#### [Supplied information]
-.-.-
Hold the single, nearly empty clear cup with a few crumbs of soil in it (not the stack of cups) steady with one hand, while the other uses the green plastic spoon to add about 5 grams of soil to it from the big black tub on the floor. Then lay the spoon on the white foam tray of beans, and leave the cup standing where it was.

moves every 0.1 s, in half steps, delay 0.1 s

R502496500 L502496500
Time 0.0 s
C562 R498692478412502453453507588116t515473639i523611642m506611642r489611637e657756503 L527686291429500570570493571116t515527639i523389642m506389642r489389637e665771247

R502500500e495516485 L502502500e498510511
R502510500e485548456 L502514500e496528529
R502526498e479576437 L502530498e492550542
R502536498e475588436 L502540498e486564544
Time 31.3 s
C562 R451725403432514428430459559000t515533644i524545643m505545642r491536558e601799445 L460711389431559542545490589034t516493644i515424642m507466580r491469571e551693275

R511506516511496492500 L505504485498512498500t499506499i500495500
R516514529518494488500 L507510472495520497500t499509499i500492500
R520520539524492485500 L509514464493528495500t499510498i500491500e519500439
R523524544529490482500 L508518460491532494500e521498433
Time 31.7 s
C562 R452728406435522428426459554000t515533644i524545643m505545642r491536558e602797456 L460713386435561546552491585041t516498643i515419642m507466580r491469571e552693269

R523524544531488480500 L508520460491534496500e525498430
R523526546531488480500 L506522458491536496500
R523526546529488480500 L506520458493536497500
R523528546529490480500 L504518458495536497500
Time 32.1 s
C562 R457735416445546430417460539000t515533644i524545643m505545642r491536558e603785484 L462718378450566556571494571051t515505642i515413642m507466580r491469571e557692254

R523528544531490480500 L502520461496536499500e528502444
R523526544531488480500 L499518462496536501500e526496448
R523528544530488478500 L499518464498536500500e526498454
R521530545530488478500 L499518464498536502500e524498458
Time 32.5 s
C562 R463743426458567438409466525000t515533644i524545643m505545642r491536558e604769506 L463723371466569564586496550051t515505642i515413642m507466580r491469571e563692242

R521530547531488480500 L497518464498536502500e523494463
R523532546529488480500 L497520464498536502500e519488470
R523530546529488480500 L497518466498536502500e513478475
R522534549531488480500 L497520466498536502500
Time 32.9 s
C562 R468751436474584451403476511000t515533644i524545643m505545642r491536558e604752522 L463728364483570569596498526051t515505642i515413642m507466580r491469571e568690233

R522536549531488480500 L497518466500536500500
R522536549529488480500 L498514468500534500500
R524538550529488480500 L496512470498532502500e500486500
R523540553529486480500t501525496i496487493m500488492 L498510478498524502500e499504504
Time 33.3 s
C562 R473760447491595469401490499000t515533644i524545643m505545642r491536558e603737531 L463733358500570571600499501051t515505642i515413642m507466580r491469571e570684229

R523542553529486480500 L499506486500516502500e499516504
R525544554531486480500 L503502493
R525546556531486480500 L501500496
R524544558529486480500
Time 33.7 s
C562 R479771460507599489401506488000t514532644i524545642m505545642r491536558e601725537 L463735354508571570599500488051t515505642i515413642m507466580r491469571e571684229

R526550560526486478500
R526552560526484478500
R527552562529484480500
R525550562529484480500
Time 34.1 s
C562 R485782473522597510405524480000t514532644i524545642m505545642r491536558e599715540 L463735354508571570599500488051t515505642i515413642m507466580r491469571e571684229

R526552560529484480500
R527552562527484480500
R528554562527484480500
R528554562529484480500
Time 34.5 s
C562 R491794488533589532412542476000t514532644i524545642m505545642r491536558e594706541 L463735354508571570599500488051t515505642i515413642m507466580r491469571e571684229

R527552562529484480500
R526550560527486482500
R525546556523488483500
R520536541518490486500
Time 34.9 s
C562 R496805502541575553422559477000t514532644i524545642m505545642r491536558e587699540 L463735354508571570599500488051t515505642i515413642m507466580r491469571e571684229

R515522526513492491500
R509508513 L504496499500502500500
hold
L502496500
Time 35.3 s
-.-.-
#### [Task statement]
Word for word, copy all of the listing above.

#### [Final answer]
Hold the single, nearly empty clear cup with a few crumbs of soil in it (not the stack of cups) steady with one hand, while the other uses the green plastic spoon to add about 5 grams of soil to it from the big black tub on the floor. Then lay the spoon on the white foam tray of beans, and leave the cup standing where it was.

moves every 0.1 s, in half steps, delay 0.1 s

R502496500 L502496500
Time 0.0 s
C562 R498692478412502453453507588116t515473639i523611642m506611642r489611637e657756503 L527686291429500570570493571116t515527639i523389642m506389642r489389637e665771247

R502500500e495516485 L502502500e498510511
R502510500e485548456 L502514500e496528529
R502526498e479576437 L502530498e492550542
R502536498e475588436 L502540498e486564544
Time 31.3 s
C562 R451725403432514428430459559000t515533644i524545643m505545642r491536558e601799445 L460711389431559542545490589034t516493644i515424642m507466580r491469571e551693275

R511506516511496492500 L505504485498512498500t499506499i500495500
R516514529518494488500 L507510472495520497500t499509499i500492500
R520520539524492485500 L509514464493528495500t499510498i500491500e519500439
R523524544529490482500 L508518460491532494500e521498433
Time 31.7 s
C562 R452728406435522428426459554000t515533644i524545643m505545642r491536558e602797456 L460713386435561546552491585041t516498643i515419642m507466580r491469571e552693269

R523524544531488480500 L508520460491534496500e525498430
R523526546531488480500 L506522458491536496500
R523526546529488480500 L506520458493536497500
R523528546529490480500 L504518458495536497500
Time 32.1 s
C562 R457735416445546430417460539000t515533644i524545643m505545642r491536558e603785484 L462718378450566556571494571051t515505642i515413642m507466580r491469571e557692254

R523528544531490480500 L502520461496536499500e528502444
R523526544531488480500 L499518462496536501500e526496448
R523528544530488478500 L499518464498536500500e526498454
R521530545530488478500 L499518464498536502500e524498458
Time 32.5 s
C562 R463743426458567438409466525000t515533644i524545643m505545642r491536558e604769506 L463723371466569564586496550051t515505642i515413642m507466580r491469571e563692242

R521530547531488480500 L497518464498536502500e523494463
R523532546529488480500 L497520464498536502500e519488470
R523530546529488480500 L497518466498536502500e513478475
R522534549531488480500 L497520466498536502500
Time 32.9 s
C562 R468751436474584451403476511000t515533644i524545643m505545642r491536558e604752522 L463728364483570569596498526051t515505642i515413642m507466580r491469571e568690233

R522536549531488480500 L497518466500536500500
R522536549529488480500 L498514468500534500500
R524538550529488480500 L496512470498532502500e500486500
R523540553529486480500t501525496i496487493m500488492 L498510478498524502500e499504504
Time 33.3 s
C562 R473760447491595469401490499000t515533644i524545643m505545642r491536558e603737531 L463733358500570571600499501051t515505642i515413642m507466580r491469571e570684229

R523542553529486480500 L499506486500516502500e499516504
R525544554531486480500 L503502493
R525546556531486480500 L501500496
R524544558529486480500
Time 33.7 s
C562 R479771460507599489401506488000t514532644i524545642m505545642r491536558e601725537 L463735354508571570599500488051t515505642i515413642m507466580r491469571e571684229

R526550560526486478500
R526552560526484478500
R527552562529484480500
R525550562529484480500
Time 34.1 s
C562 R485782473522597510405524480000t514532644i524545642m505545642r491536558e599715540 L463735354508571570599500488051t515505642i515413642m507466580r491469571e571684229

R526552560529484480500
R527552562527484480500
R528554562527484480500
R528554562529484480500
Time 34.5 s
C562 R491794488533589532412542476000t514532644i524545642m505545642r491536558e594706541 L463735354508571570599500488051t515505642i515413642m507466580r491469571e571684229

R527552562529484480500
R526550560527486482500
R525546556523488483500
R520536541518490486500
Time 34.9 s
C562 R496805502541575553422559477000t514532644i524545642m505545642r491536558e587699540 L463735354508571570599500488051t515505642i515413642m507466580r491469571e571684229

R515522526513492491500
R509508513 L504496499500502500500
hold
L502496500
Time 35.3 s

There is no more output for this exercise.